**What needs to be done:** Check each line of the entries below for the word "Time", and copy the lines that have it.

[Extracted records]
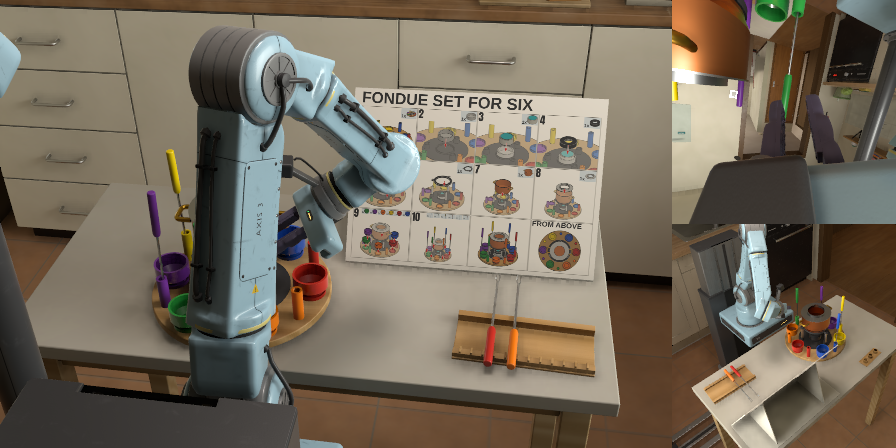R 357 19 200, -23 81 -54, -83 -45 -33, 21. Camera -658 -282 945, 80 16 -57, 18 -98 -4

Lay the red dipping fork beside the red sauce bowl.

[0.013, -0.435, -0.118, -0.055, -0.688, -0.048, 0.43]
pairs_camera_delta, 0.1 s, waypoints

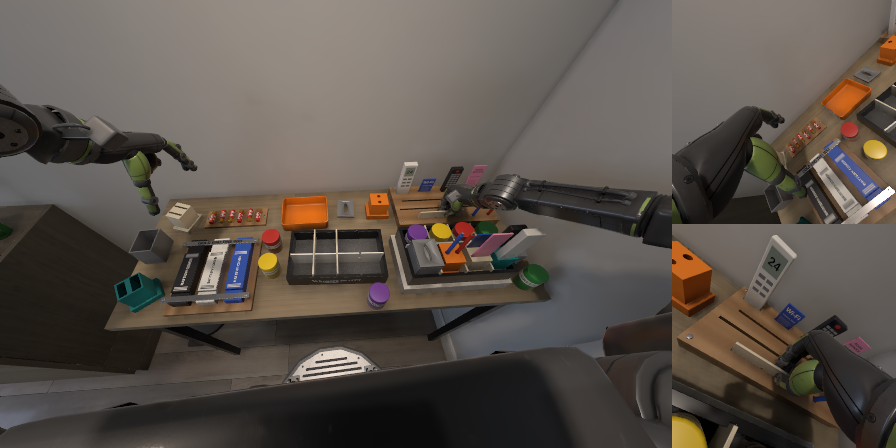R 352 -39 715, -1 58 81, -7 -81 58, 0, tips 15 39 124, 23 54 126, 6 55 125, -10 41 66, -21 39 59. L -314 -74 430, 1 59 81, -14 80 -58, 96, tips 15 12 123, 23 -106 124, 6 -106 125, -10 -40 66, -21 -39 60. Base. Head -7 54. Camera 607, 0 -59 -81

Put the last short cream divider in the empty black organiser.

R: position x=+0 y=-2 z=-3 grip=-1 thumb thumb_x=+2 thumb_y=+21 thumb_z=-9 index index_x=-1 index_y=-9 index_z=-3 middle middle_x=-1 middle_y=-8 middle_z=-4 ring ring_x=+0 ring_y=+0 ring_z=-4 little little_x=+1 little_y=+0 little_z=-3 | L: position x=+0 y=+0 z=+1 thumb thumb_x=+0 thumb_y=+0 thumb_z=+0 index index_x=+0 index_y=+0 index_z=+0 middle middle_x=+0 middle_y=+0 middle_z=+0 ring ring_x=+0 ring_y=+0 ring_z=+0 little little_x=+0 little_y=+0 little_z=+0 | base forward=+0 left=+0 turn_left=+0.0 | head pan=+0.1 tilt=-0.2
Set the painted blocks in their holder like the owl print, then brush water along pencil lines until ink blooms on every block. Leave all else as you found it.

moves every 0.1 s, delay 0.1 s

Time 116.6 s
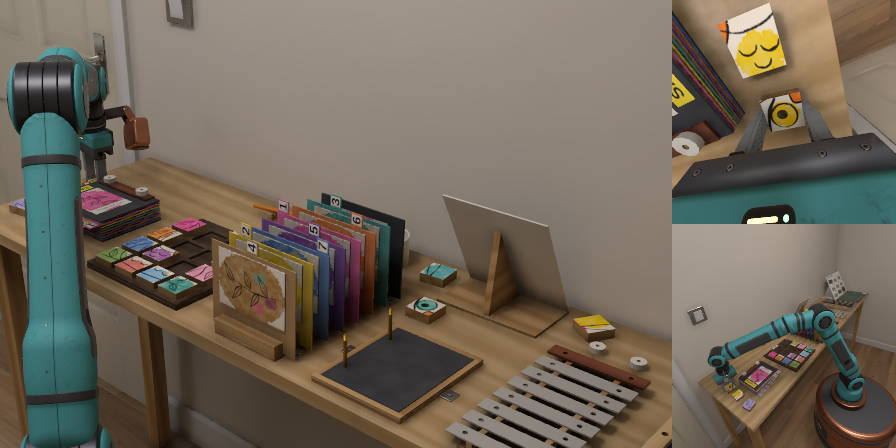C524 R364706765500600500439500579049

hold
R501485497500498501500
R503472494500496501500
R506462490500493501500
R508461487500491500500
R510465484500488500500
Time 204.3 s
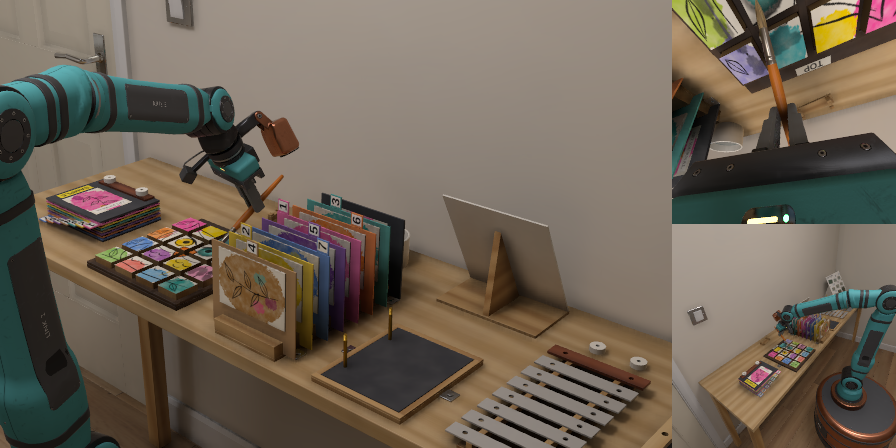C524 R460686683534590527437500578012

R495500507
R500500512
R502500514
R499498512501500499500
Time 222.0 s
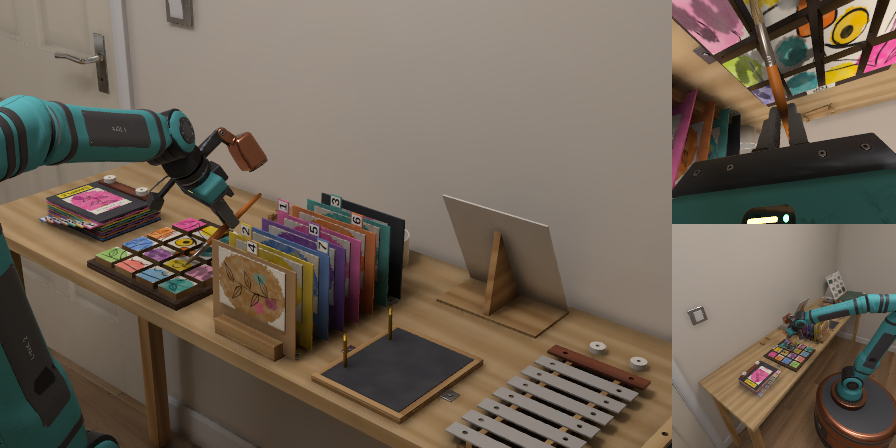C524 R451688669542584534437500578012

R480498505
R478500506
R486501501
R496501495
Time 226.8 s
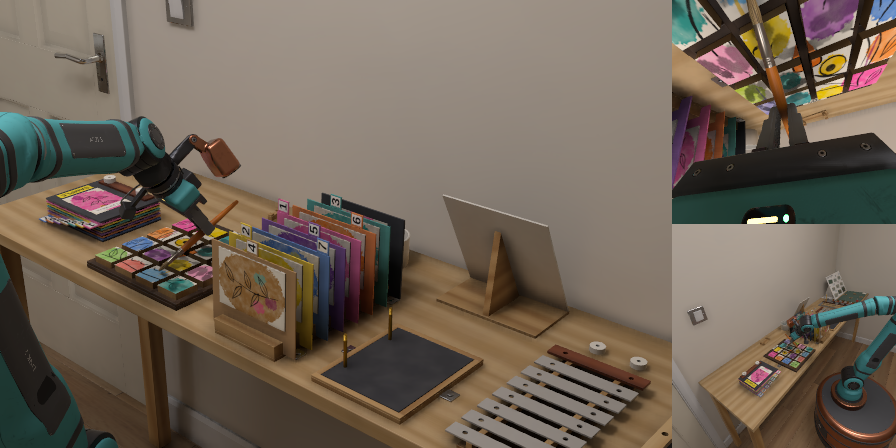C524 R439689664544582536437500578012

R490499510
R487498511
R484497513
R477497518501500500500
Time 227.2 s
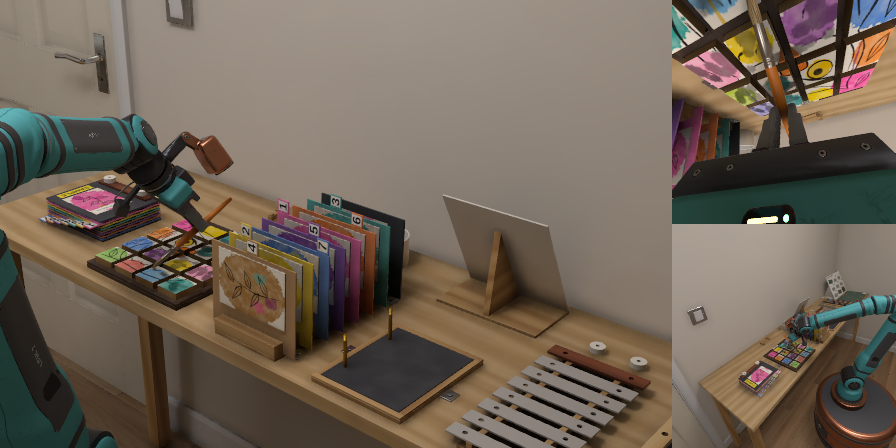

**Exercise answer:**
Time 116.6 s
Time 204.3 s
Time 222.0 s
Time 226.8 s
Time 227.2 s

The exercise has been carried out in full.